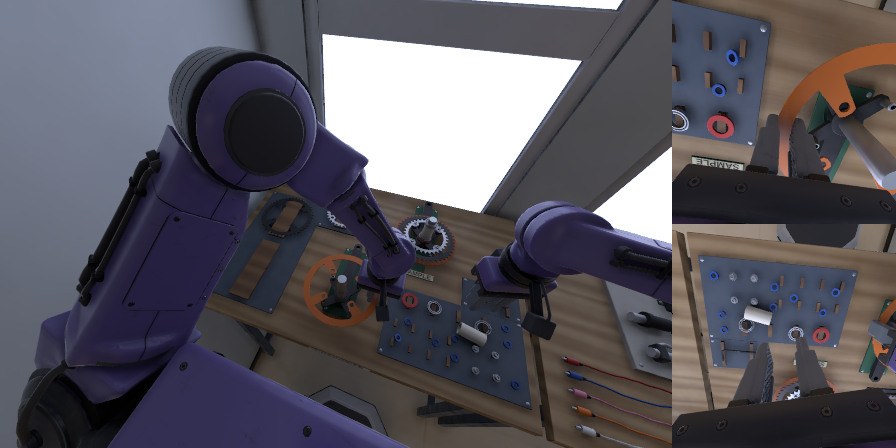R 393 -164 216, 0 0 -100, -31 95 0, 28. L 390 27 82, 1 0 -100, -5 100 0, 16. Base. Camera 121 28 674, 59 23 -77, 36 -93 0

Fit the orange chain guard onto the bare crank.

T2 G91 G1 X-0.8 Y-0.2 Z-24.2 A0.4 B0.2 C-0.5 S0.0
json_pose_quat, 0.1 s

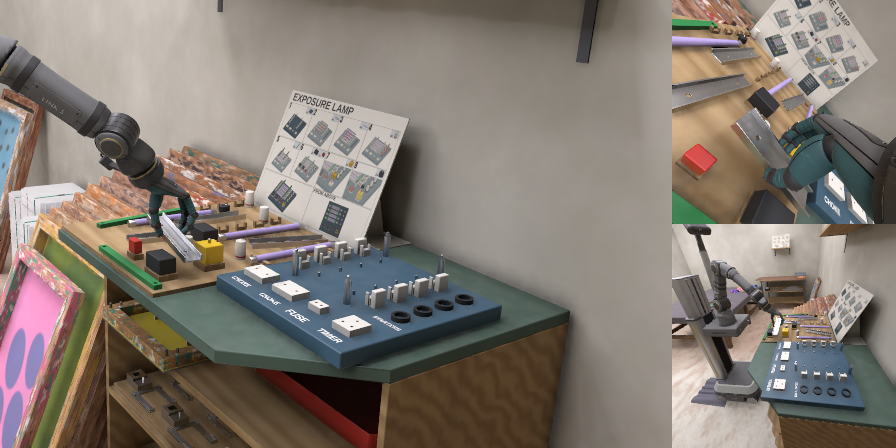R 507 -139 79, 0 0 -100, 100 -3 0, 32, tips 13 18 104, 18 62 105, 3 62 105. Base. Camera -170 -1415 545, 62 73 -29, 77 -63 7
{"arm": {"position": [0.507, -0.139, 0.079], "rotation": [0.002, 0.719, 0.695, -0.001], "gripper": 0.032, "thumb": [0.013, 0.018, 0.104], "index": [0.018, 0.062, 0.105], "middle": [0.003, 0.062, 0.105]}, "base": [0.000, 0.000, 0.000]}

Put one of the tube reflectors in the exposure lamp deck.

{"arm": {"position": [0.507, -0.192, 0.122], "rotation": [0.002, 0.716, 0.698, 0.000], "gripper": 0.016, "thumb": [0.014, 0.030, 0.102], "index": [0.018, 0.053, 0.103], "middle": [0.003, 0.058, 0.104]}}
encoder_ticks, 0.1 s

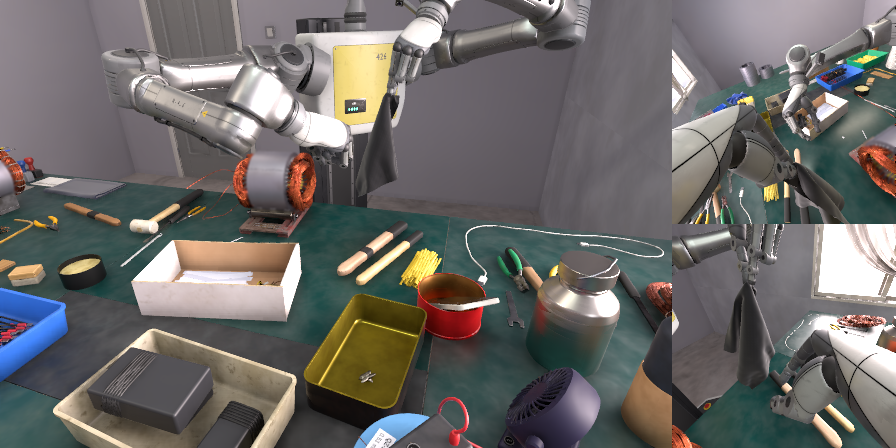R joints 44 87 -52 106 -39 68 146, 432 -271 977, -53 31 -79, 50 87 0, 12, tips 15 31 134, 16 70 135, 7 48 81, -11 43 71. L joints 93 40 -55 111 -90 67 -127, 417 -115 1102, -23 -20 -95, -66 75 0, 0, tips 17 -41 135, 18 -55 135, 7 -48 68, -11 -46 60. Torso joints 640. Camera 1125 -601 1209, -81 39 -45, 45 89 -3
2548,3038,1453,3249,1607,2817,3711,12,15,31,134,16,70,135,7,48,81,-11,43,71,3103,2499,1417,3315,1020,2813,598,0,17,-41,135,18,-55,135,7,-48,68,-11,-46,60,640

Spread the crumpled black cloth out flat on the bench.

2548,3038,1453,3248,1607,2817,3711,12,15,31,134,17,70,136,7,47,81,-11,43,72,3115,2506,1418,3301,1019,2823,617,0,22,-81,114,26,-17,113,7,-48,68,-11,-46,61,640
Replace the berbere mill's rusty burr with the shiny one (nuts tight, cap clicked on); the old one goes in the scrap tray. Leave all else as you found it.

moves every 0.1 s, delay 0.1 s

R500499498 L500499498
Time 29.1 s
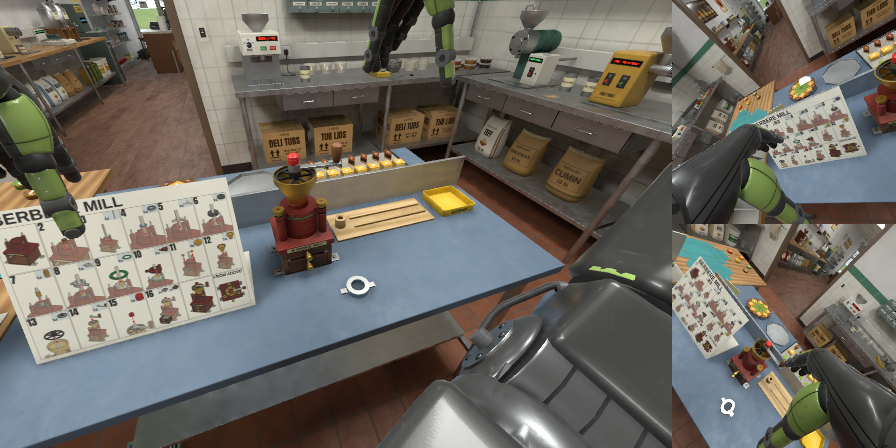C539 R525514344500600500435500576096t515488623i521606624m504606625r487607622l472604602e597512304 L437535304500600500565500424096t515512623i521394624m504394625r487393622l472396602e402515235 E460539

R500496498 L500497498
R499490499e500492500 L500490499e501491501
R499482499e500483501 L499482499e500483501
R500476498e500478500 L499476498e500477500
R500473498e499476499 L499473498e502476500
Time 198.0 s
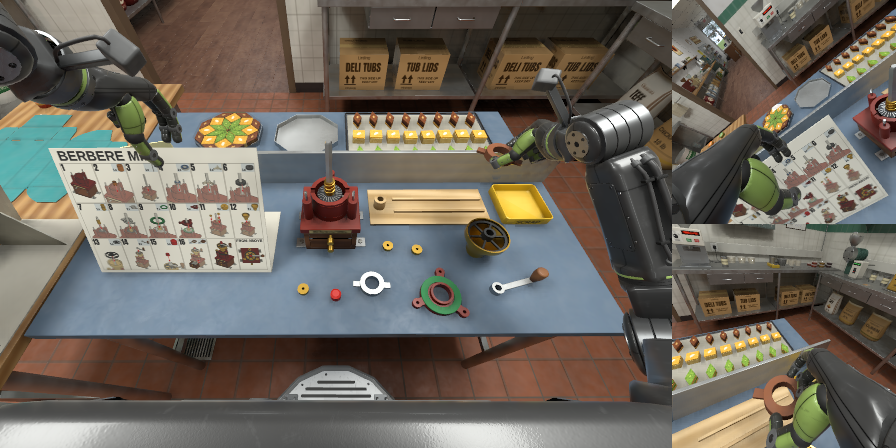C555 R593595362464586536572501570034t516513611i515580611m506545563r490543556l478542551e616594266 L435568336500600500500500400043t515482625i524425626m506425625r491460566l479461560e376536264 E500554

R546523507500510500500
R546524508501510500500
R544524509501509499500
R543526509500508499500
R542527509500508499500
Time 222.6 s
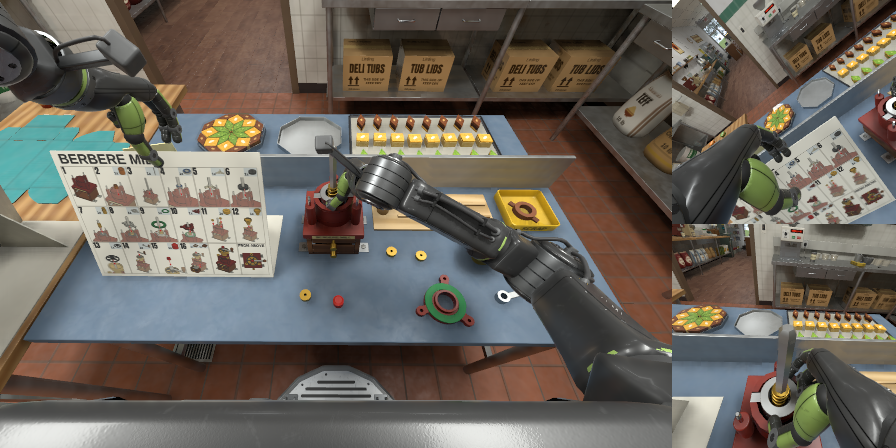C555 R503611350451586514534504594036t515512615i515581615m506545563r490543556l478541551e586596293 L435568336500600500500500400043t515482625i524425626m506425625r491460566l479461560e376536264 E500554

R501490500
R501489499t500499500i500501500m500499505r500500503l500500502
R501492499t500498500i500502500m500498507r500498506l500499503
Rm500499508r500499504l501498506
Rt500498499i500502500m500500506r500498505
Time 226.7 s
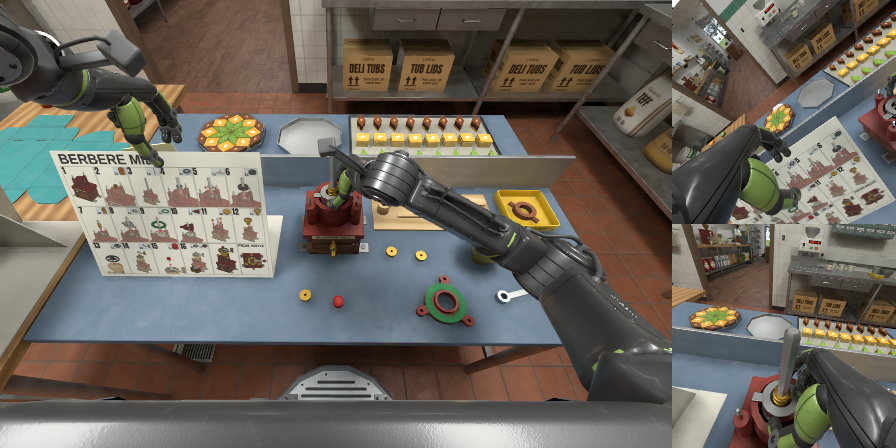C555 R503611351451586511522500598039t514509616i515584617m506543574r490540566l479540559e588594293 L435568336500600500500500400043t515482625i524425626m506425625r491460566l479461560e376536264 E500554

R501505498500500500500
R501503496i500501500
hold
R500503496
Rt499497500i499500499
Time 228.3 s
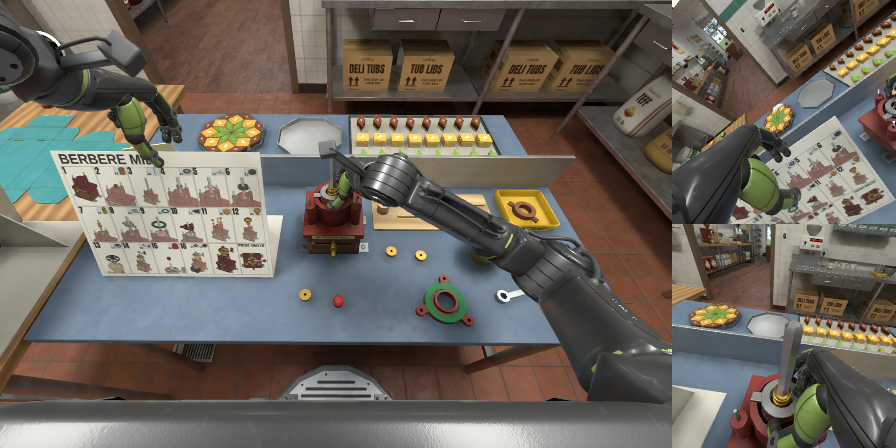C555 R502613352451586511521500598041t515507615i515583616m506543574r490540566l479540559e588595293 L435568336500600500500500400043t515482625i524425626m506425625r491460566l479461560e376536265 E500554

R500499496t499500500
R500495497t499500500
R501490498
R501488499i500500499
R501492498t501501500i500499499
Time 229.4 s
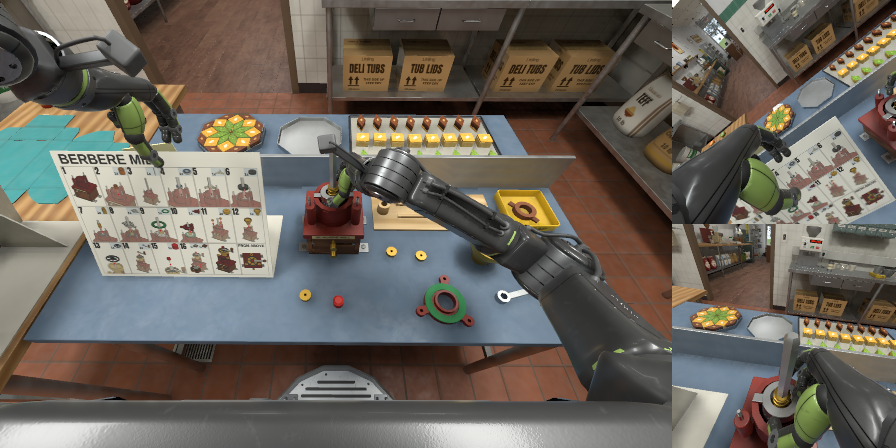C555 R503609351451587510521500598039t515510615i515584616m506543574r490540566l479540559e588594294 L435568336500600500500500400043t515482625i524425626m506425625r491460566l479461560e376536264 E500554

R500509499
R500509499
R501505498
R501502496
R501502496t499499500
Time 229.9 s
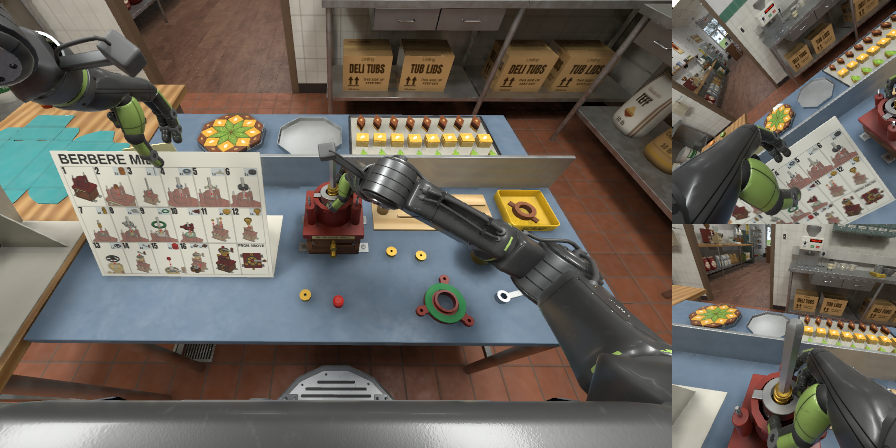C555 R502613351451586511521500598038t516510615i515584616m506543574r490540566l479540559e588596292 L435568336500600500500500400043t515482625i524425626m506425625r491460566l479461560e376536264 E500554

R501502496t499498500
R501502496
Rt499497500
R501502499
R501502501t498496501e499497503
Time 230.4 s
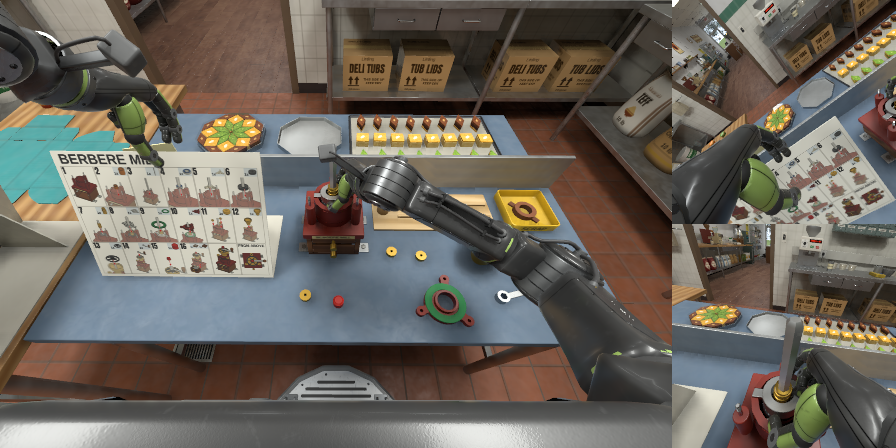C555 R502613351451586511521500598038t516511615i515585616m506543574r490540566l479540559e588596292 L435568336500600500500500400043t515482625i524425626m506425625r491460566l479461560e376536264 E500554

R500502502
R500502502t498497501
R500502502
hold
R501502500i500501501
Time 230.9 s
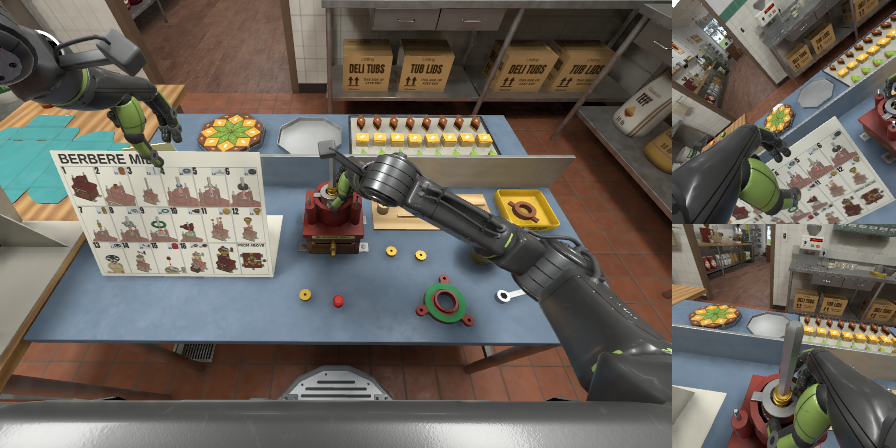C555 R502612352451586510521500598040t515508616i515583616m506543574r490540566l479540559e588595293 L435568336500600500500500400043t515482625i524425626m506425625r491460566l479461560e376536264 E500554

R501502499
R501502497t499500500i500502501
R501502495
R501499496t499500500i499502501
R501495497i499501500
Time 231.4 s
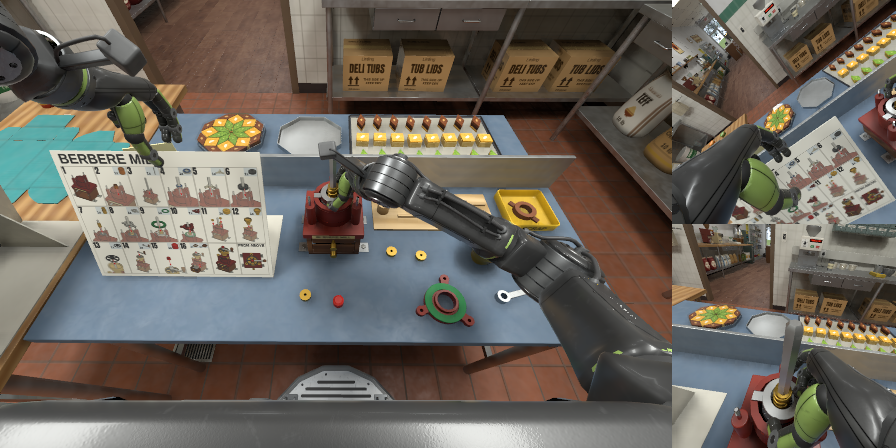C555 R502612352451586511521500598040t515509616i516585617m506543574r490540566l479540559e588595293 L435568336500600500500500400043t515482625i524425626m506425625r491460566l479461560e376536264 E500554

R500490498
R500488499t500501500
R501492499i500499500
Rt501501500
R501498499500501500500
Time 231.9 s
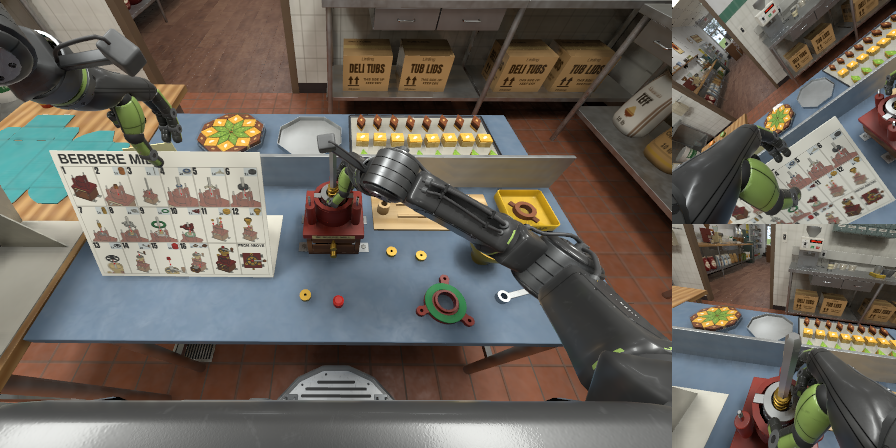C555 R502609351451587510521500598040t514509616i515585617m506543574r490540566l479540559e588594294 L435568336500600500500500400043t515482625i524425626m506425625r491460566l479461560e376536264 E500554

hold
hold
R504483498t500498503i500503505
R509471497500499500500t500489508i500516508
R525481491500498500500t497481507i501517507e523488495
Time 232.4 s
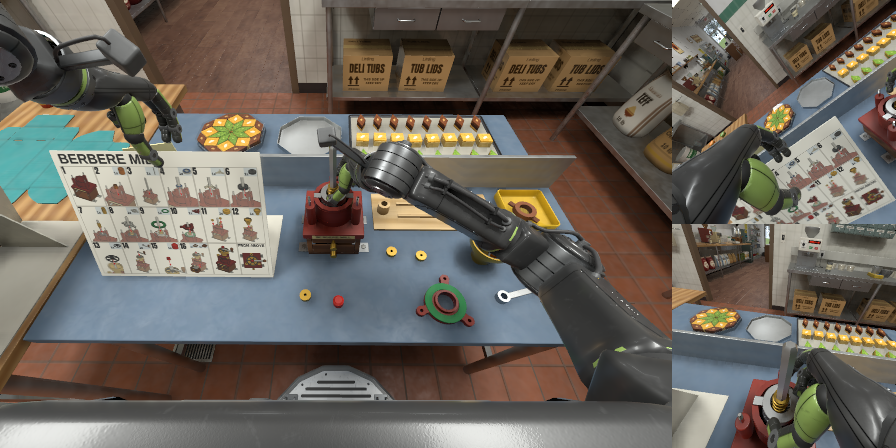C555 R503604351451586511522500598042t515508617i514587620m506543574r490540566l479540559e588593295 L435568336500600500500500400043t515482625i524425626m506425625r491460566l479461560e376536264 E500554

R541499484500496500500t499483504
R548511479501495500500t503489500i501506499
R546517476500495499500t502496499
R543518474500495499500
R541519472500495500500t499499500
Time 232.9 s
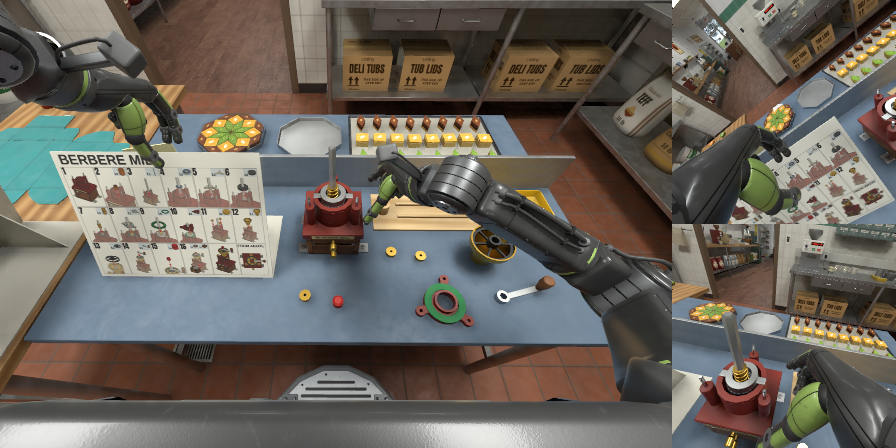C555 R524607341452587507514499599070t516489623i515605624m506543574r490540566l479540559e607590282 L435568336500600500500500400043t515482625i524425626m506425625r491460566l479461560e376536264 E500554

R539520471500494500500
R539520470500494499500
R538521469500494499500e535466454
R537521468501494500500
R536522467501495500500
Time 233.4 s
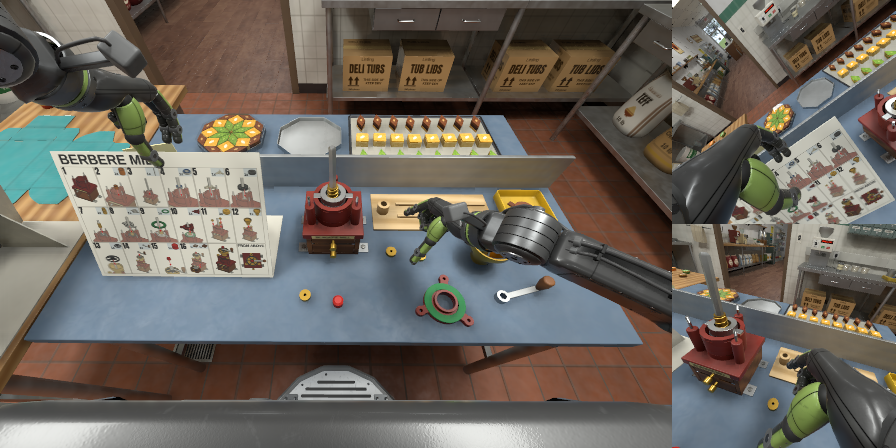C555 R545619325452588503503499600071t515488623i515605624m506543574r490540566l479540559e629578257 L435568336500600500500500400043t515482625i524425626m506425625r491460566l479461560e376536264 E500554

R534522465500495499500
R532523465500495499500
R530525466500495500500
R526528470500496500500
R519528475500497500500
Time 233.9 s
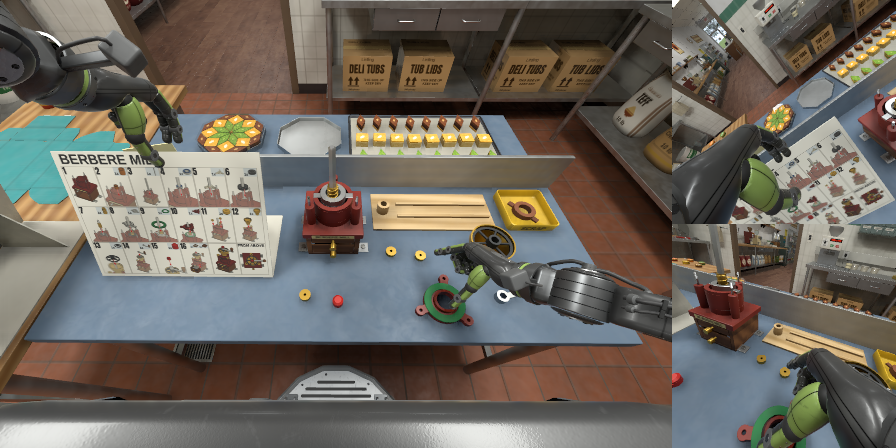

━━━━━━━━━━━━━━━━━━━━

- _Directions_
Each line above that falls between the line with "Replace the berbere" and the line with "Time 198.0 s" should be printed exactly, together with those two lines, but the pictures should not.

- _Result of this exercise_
Replace the berbere mill's rusty burr with the shiny one (nuts tight, cap clicked on); the old one goes in the scrap tray. Leave all else as you found it.

moves every 0.1 s, delay 0.1 s

R500499498 L500499498
Time 29.1 s
C539 R525514344500600500435500576096t515488623i521606624m504606625r487607622l472604602e597512304 L437535304500600500565500424096t515512623i521394624m504394625r487393622l472396602e402515235 E460539

R500496498 L500497498
R499490499e500492500 L500490499e501491501
R499482499e500483501 L499482499e500483501
R500476498e500478500 L499476498e500477500
R500473498e499476499 L499473498e502476500
Time 198.0 s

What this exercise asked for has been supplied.